Even at $3,800, it's worth it: a 2005 study published in the American Journal of Managed Care suggests the cost of treating a breast cancer patient is $2,000 lower on average when Oncotype DX is considered, because chemotherapy and further testing are sometimes reduced.

Oncotype DX isn't standard in Canada yet. Doctors are still waiting for the results of a clinical trial — titled TAILORx — to confirm its accuracy rate of greater than 90 per cent.
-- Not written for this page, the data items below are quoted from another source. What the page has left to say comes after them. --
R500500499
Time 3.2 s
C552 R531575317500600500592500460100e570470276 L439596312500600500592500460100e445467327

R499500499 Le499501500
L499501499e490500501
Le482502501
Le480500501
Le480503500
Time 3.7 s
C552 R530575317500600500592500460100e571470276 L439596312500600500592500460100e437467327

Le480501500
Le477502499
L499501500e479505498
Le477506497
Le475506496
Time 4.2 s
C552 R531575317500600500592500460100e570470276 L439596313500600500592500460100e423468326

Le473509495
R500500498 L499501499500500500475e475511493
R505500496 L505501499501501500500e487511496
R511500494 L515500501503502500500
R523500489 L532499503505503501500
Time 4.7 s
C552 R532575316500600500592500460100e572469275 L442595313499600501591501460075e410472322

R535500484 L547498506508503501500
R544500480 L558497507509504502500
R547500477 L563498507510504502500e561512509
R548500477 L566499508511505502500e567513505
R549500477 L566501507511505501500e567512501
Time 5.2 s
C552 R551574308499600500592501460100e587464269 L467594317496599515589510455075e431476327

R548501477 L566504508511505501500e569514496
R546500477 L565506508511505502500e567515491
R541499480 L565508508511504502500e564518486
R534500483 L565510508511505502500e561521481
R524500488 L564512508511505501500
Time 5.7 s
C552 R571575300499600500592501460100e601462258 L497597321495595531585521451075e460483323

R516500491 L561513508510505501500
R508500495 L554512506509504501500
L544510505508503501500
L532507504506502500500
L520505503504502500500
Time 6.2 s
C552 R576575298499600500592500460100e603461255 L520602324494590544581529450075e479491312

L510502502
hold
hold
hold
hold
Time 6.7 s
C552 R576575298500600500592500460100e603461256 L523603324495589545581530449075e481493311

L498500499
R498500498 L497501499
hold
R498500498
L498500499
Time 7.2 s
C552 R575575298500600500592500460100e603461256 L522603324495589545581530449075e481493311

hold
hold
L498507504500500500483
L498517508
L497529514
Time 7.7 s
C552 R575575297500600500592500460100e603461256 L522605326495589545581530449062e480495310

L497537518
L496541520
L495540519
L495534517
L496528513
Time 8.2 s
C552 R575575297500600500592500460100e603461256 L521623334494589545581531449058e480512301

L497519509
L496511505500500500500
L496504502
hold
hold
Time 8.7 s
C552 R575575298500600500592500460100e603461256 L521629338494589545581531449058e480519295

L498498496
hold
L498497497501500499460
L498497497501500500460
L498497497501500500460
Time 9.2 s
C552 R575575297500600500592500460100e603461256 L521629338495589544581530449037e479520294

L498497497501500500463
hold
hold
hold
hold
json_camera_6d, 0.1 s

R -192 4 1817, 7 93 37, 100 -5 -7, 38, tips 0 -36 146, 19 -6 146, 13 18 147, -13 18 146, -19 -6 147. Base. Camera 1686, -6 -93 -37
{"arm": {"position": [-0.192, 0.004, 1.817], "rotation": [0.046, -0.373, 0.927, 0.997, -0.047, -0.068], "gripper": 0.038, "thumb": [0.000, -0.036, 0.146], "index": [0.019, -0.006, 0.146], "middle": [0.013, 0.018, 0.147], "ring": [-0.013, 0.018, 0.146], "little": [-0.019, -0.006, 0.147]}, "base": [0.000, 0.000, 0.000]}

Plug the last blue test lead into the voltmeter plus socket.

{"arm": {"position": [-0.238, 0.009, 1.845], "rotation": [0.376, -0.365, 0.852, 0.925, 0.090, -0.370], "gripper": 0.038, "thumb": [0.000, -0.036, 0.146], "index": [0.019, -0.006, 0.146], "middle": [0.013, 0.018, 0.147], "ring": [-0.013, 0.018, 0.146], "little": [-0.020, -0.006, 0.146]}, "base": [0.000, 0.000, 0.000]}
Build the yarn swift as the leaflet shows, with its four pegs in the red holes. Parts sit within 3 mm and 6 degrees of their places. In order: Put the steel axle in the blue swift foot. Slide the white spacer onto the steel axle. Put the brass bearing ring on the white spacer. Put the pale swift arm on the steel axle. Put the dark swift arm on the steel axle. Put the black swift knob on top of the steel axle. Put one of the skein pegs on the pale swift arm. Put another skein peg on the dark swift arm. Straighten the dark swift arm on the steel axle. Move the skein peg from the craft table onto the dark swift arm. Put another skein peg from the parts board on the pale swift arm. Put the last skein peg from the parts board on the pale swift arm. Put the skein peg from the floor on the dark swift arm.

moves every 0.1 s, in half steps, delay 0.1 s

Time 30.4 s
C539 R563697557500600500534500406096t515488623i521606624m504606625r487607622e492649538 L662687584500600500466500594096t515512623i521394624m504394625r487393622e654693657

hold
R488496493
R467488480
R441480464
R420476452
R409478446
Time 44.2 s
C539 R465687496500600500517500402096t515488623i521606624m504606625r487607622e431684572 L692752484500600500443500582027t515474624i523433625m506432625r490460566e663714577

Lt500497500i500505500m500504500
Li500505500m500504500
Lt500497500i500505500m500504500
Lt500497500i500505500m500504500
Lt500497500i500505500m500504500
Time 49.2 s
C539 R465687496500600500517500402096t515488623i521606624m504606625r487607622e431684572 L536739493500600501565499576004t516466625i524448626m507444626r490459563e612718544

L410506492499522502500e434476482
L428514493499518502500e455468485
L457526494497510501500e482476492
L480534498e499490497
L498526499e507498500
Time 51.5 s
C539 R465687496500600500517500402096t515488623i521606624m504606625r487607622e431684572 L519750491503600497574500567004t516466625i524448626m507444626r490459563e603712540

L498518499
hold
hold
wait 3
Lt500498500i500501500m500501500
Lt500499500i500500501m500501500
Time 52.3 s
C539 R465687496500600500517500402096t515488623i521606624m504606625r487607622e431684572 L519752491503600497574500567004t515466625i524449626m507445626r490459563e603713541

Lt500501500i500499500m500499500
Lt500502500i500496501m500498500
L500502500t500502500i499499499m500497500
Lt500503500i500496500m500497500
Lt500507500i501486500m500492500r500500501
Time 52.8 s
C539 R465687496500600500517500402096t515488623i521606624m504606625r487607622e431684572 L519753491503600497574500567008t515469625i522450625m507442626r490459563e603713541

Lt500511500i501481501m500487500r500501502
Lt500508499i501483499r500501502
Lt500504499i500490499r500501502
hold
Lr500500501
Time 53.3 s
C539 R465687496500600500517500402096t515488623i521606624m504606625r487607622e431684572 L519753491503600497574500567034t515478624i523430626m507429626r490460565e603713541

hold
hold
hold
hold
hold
The TAILORx trial launched in 2006 and finally reached its 10,000-patient quota in October, mostly from North America. Only 10 years from now will researchers know how accurate Oncotype DX's 10-year patient forecasts are.

In the waiting room

A clinical trial is the hurdle facing O'Connor's team, too, once its kit gets developed, according to Basik.

“It might take 10 years,” he says.

Then there's competition.

“Oncotype DX, being the first, basically had to prove its usefulness against nothing,” says Basik. “Anything that comes afterwards in a sense will have to prove its usefulness against Oncotype DX.”

Chemo is hard, and if you don't have to go through it, you shouldn't. —Cecilie Parsons

The Canadian algorithm has a competitive advantage: it's 87 to 100 per cent accurate for nine sub-types of breast cancer, while Oncotype DX is over 90 per cent accurate for only one sub-type, representing about half of all breast cancer cases. O'Connor and her team have recently applied their algorithm to prostate cancer, too, with which they hope to reach 99 per cent accuracy.

If the kit develops smoothly and a clinical trial succeeds, the algorithm should be ready to enter Canada's cancer clinics.

Parsons, who is supporting friends through lymphoma and colon cancer, hopes to see the algorithm help future breast cancer patients avoid painful treatment.

“Chemo is hard, and if you don't have to go through it, you shouldn't,” she says. “The more information the patient has at the beginning, the better.”